Von außen betrachtet wirkt der heutige Tag völlig unspektakulär. Draußen nieselt es, im Wartezimmer der Praxis sitzt nur ein einziger Herr mit seiner Katze, und Marcs Mutter sortiert am Tresen einen Papierstapel von links nach rechts. Sie kommt nun jeden Tag, um Marc zu helfen, und was auch immer Carolin befürchtet hatte – bisher ist noch nichts Schlimmes passiert. Im Gegenteil, meist kocht Oma Wagner nach Ende der Sprechstunde noch etwas Schönes für die ganze Familie und denkt dabei auch an mich. Wenn ich also mit Carolin aus der Werkstatt komme, freue ich mich schon richtig auf das Abendessen.
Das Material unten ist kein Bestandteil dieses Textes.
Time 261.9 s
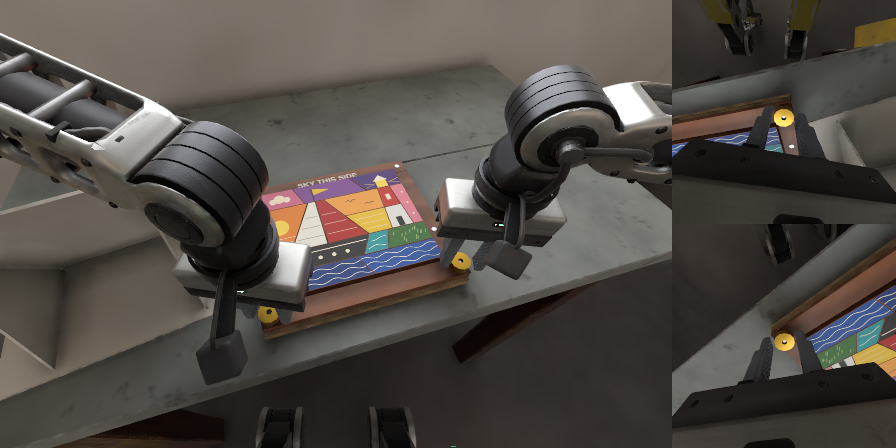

Heute allerdings bin ich gleich zu Hause geblieben, denn in Wirklichkeit ist dieser Tag doch spektakulär: Ich werde mit Marc Schloss Eschersbach besuchen! Offenbar soll an einem der nächsten Wochenenden die Ponyüberraschungsparty für Luisa steigen. Jedenfalls wenn alles so klappt, wie Carolin sich das vorstellt. Es wird also höchste Zeit, dass Marc sein Versprechen einlöst und den alten von Eschersbach endlich nach seinen Pferden fragt.
Jetzt nur noch der Typ mit der Katze – dann kann es losgehen. Marc schaut aus dem Behandlungszimmer.
»So, Herr Weiler, dann lassen Sie uns mal nachsehen, was Lucy haben könnte. Kommen Sie bitte?«
Und zwar ein bisschen dalli, möchte ich hinzufügen, wenn ich mir ansehe, mit welchem Schneckentempo dieser Herr Weiler in Marcs Richtung schleicht. Wir haben schließlich noch etwas Besseres vor!
Ich lege mich vor die Tür des Behandlungszimmers. Nicht, dass sich hier noch irgendein Notfall reinmogelt. Nach der Katze ist Schluss, basta!
»Na, Herkules, brauchst du auch einen Arzt?« Marcs Mutter hockt sich neben mich und krault mich unter dem Kinn. »Oder willst du noch ein kleines Fresschen, bevor ihr losfahrt?«
»Mutter, hör bitte auf, den Hund zu mästen. Der braucht weder drei Mahlzeiten am Tag noch zwei Kilo mehr auf den Rippen. Und dann bring mir doch bitte mal die Patientenakte von Lucy Weiler, hier liegt leider die falsche.« Marc steckt den Kopf durch die Tür des Behandlungszimmers.